Nie ma chyba osoby, która, gdy usłyszy słowo Anglia nie skojarzy jej z koroną brytyjską i z królową Elżbietą II. Od razu napiszę na wstępie, że jestem historykiem, ale rodziny królewskiej nie darzę zbytnią sympatią. Nie chodzi mi o poszczególne osoby, ale o samą instytucję. Nie rozumiem i nie chcę zrozumieć, jak to możliwe, by w obecnych czasach ludzie musieli się komuś kłaniać, zginąć kark, dygać i być usłużnym tylko dlatego, że ktoś urodził się w takiej a nie innej rodzinie. Według mnie na aż tak wielki szacunek trzeba sobie bardzo zasłużyć, a królowej jeszcze się to nie udało. Cała etykieta dworska, zwyczaje tradycje to dla mnie jedynie turystyczna ciekawostka. Ale postanowiłam poczytać trochę o królowej i napisać ten tekst dla was w ramach serii Skojarzenia z Anglią.
Trochę faktów o Elżbiecie II:
- Urodziła się 21 kwietnia 1921 r. czyli obecnie ma 94 lata jest córką króla Jerzego VI i królowej Elżbiety. Nigdy nie miała być królową, ani jej ojciec królem. Tak się stało ponieważ jej wujek, ówczesny król Anglii Edward VIII zakochał się w pewnej amerykańskiej aktorce i abdykował. Po śmierci jej ojca w 1952 r. Elżbieta została królową, a koronacja odbyła się rok później 2 czerwca 1953 r. W ten sposób jest ona najdłużej panującą monarchinią na świecie.
- Mąż królowej to książę Filip z pochodzenia Grek. Mają czwórkę dzieci: książę Karol, księżna Anna, książę Andrzej i książę Edward.
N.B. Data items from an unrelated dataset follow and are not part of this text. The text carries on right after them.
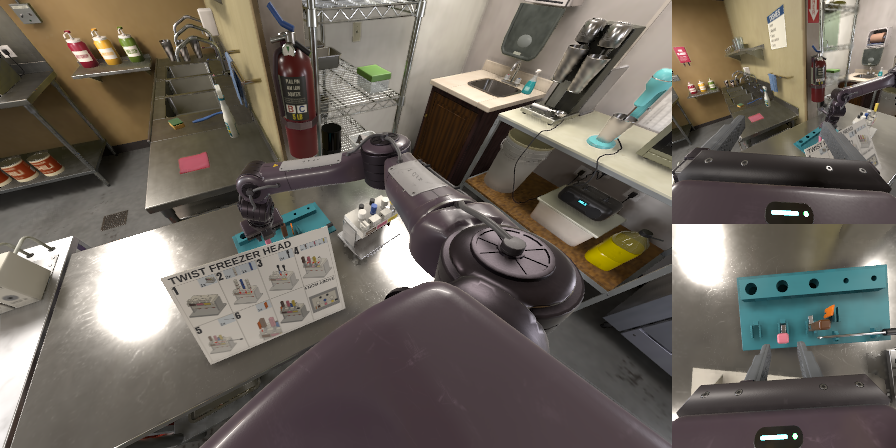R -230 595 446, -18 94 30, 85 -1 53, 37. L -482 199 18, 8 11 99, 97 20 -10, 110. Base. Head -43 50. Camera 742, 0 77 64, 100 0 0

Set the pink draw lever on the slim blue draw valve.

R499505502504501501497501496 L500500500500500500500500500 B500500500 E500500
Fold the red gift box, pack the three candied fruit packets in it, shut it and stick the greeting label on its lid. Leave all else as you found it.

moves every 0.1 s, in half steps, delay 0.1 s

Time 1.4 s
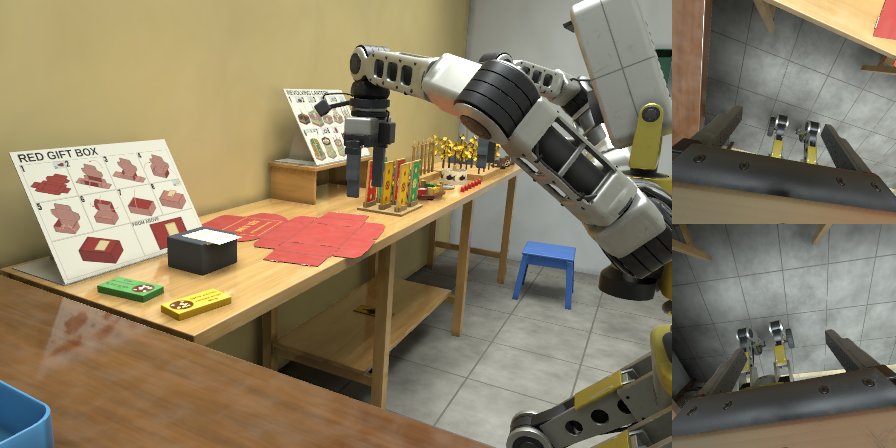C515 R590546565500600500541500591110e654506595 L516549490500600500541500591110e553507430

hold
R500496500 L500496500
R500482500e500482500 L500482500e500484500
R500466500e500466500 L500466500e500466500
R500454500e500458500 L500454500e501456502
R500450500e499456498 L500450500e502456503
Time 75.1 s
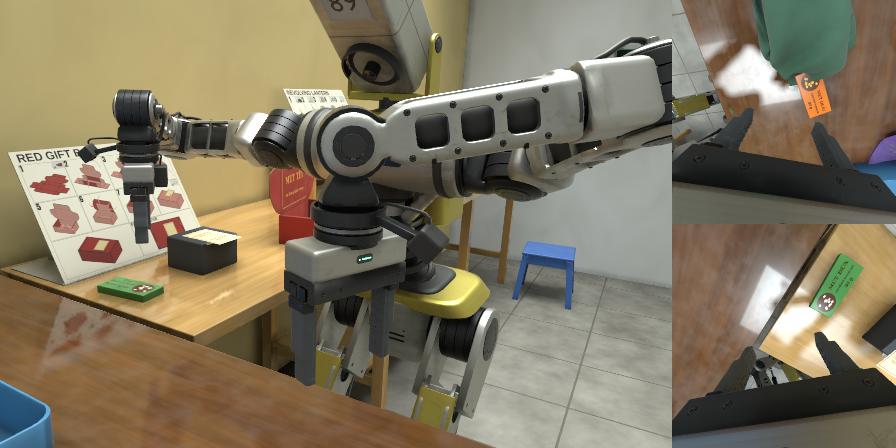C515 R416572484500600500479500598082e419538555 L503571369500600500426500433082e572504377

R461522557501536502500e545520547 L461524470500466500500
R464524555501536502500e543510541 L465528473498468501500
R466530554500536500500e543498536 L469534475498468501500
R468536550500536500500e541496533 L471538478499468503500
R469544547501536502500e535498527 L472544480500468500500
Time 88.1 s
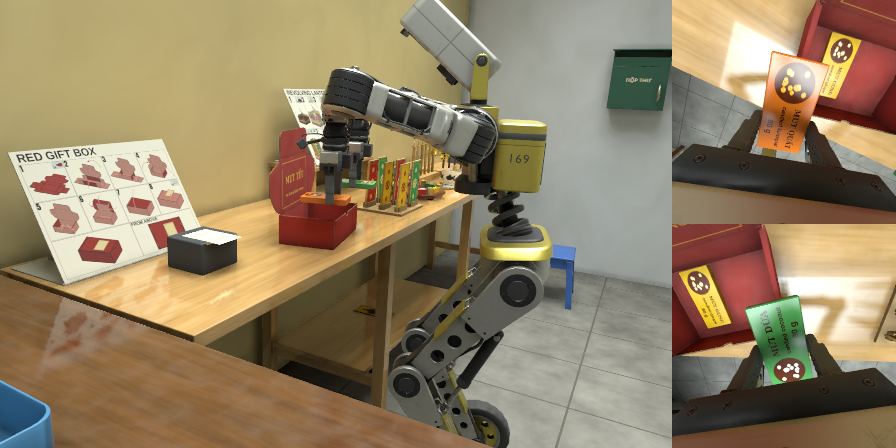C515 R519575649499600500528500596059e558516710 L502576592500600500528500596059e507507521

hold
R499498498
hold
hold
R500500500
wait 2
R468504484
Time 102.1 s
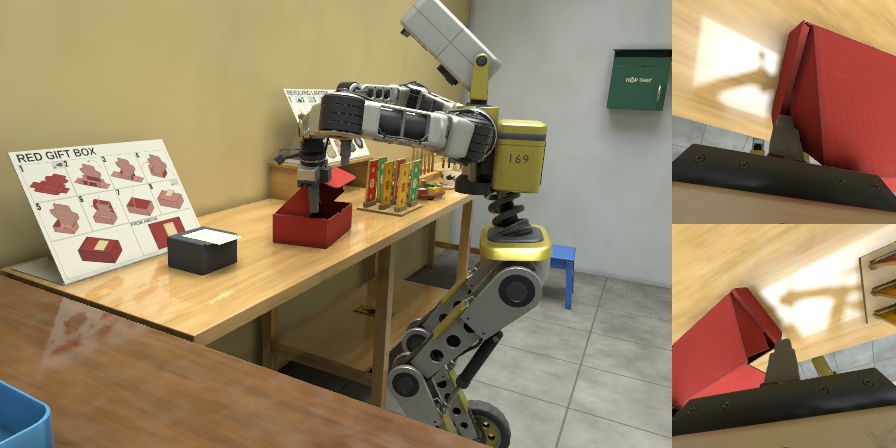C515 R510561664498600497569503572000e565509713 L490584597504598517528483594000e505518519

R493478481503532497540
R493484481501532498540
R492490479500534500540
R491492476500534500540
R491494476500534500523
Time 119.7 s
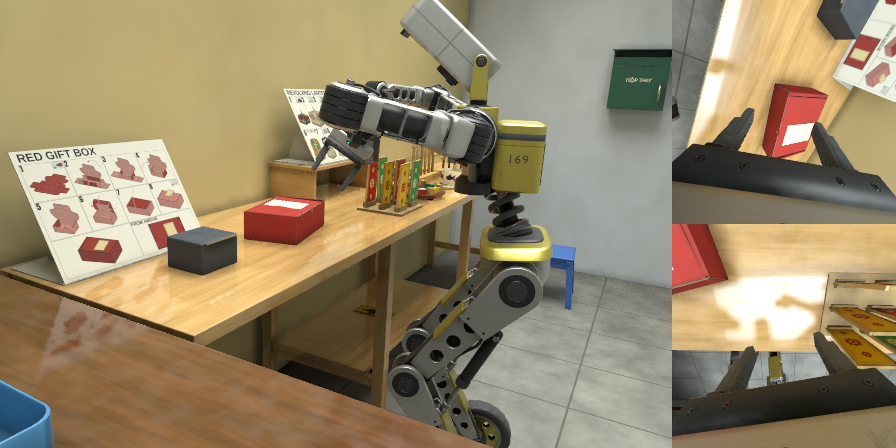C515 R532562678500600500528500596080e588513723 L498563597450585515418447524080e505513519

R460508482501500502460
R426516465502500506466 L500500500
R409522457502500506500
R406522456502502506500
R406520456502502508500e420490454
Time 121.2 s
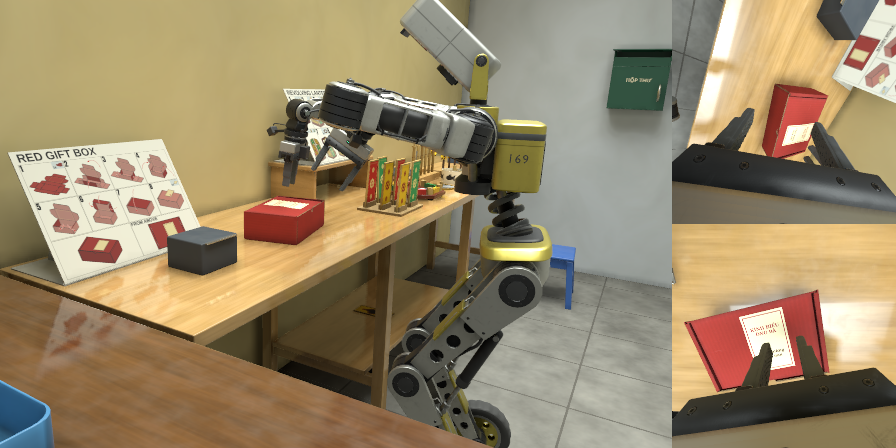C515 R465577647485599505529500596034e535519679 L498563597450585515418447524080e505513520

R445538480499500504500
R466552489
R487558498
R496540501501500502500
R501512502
- Elżbieta odziedziczyła po ojcu olbrzymie królestwo, ale z biegiem czasu większość krajów wyzwoliła się spod panowania brytyjskiego. Ciągle jednak królowa teoretycznie jest największą posiadaczką ziemi na świecie. Pisze teoretycznie, bo na papierze należy do niej np. cała Australia, Nowa Zelandia, Jamajka, Barbados, wyspy Bahama i inne. Nie nie będę wymieniać wszystkich i też nie ma sensu bym przepisywała to informacje z Wikipedii. Napiszę wam może o kilka o kilku mniej znanych faktach:
- Elżbieta podczas wojny mając 15 lat występowała w domowym teatrze, a raczej w zamkowym teatrze w spektaklu Kopciuszek gdzie gdzie grała księcia. Jej siostra Margaret była Kopciuszkiem.
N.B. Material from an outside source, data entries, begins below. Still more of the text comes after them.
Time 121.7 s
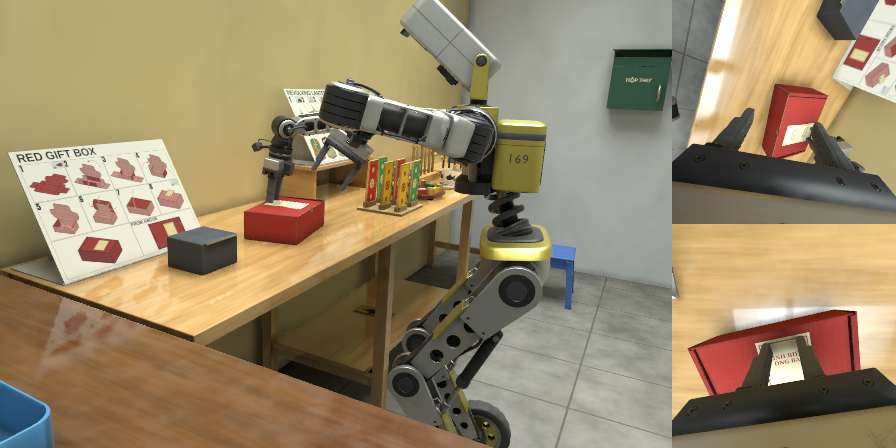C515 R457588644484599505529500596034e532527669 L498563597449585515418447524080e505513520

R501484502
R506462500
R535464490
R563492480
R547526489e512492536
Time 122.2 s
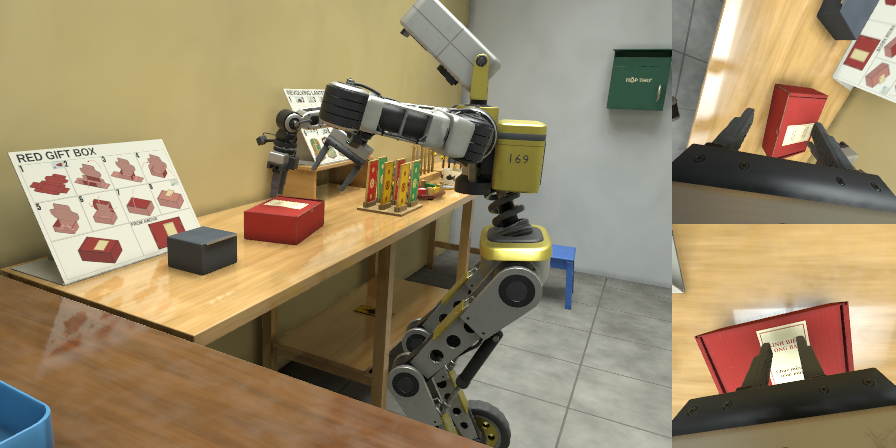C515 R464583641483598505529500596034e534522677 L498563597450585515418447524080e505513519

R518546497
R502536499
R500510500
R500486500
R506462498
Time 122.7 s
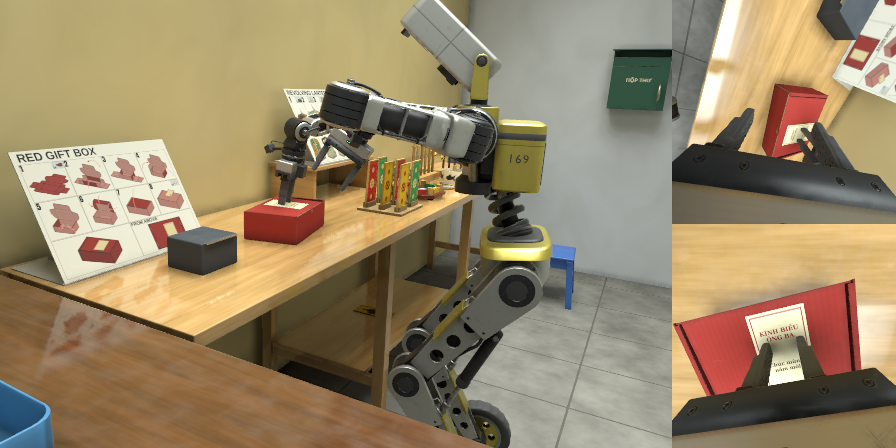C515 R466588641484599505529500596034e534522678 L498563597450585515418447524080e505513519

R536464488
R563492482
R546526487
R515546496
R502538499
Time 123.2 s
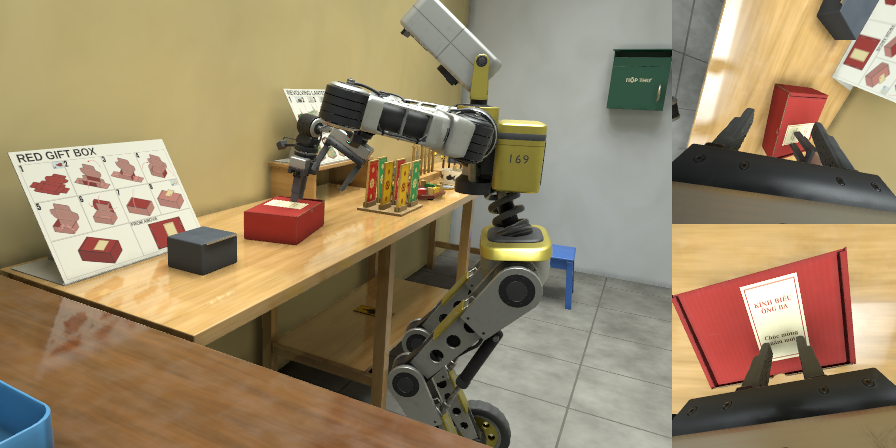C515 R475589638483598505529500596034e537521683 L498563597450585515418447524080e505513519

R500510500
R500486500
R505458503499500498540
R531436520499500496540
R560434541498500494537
- Tort na weselu królowej był upieczony z darów od australijskich harcerek, bo w powojennej Anglii panowała racjonalizacja żywności. Przepis na ciasto Elżbieta II podam kiedyś przy okazji. Jest ono bardziej popularne w krajach tak zwanych Commonwealth czyli tych które należały kiedyś do korony brytyjskiej, niż w samej Anglii. A ja dowiedziałam się o nim przypadkiem od mojej koleżanki z Kanady Sylwii z bloga www.ochmamo.blogspot.com, którą przy okazji chciałabym tutaj pozdrowić. Tu można Sylwię odwiedzić na Instagramie, polecam zwłaszcza tym, którzy mają małe dzieci https://instagram.com/ochmamo/
- Rok 1992 nie był szczęśliwy dla królowej. Małżeństwa trójki dzieci Karola Andrzeja i Anny rozpadły się, a w pałacu Buckingham wybuch Pożar, na szczęście szybko ugaszony.
- Królowa w swoim życiu dostała kilka dziwnych prezentów między innymi żywe zwierzęta np. żółwie na Seszelach w 1972 r., czy słonia o imieniu Jumbo od prezydenta Kamerunu, dwa Bobry od Kanadyjczyków.
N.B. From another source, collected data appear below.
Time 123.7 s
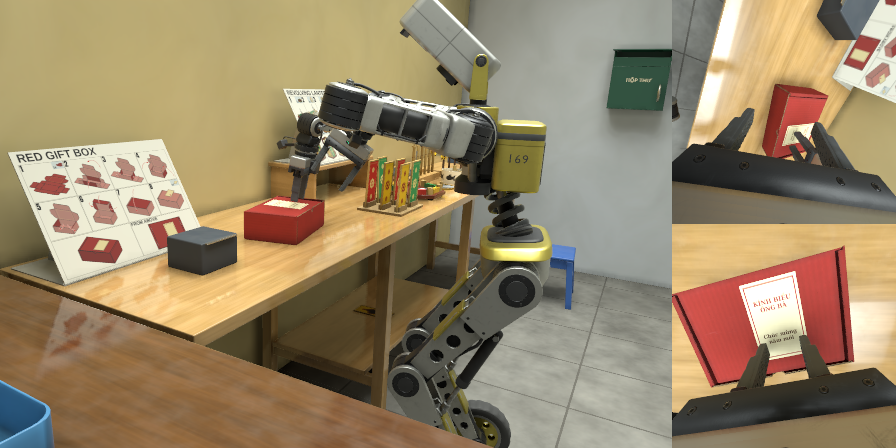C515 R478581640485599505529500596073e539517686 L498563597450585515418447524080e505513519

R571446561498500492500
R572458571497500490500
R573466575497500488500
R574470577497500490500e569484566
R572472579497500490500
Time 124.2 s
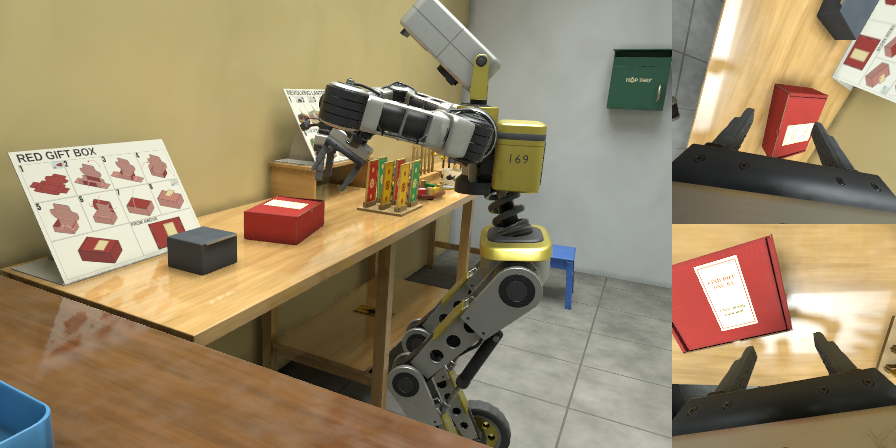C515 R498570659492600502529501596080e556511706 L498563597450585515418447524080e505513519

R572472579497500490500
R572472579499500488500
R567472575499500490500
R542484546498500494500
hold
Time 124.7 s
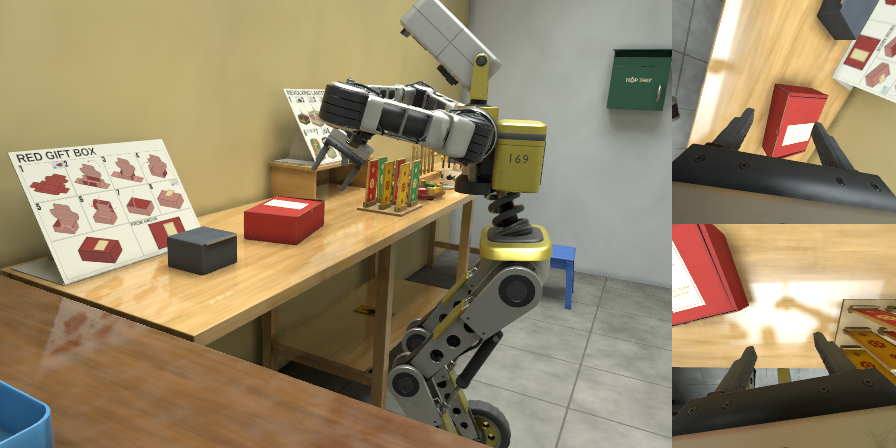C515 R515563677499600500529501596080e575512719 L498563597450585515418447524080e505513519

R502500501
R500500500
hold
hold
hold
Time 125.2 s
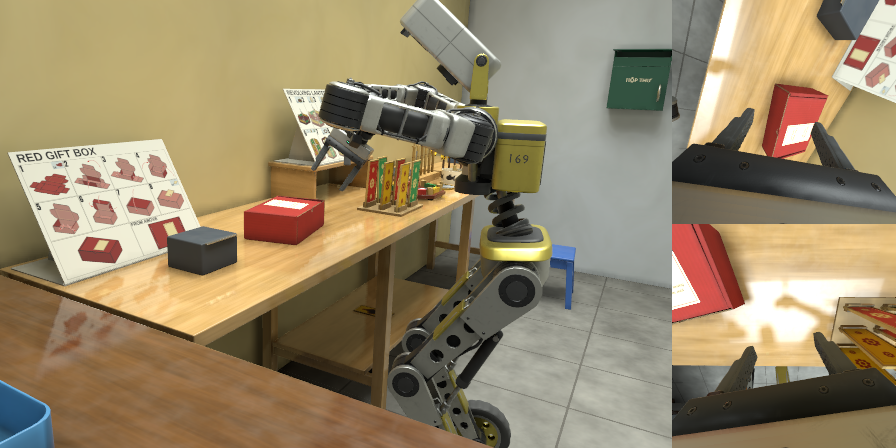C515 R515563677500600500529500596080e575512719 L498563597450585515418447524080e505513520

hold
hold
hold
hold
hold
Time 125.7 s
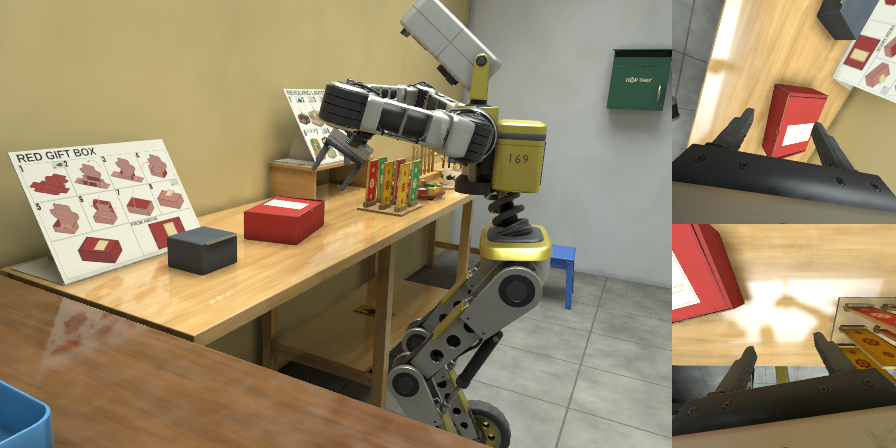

- Do królowej należą wszystkie Łabędzie w kraju poza łabędziami w moim mieście Maidstone. Królowa podarowała Maidstone Łabędzie za specjalny zasługi.
- Królowa bardzo kocha psy jej ulubiona rasa to walijskie corgi. W swoim życiu miała ich ponad 30, pierwszą suczkę tej rasy królowa dostała na swoje osiemnaste urodziny i dała jej na imię Susan.
- Oficjalnie królowa nie rządzi państwem, jednak by jakaś nowa ustawa stała się prawem, to po przegłosowaniu jej w parlamencie musi być zatwierdzona właśnie przez królową.
- Królowa współpracowała w swoim życiu z 14 brytyjskimi premierami począwszy od Churchilla aż do dzisiaj do Borysa Johnsona. Spotykała i spotyka się z nimi regularnie co tydzień najczęściej w środę wieczorem.
- Spotkała również 13 amerykańskich prezydentów.
- Elżbieta jest czterdziestym monarchą od czasów Wilhelma Zdobywcy
- Elżbieta urodziła się 21 kwietnia, ale oficjalnie celebrujte się jej urodziny w czerwcu.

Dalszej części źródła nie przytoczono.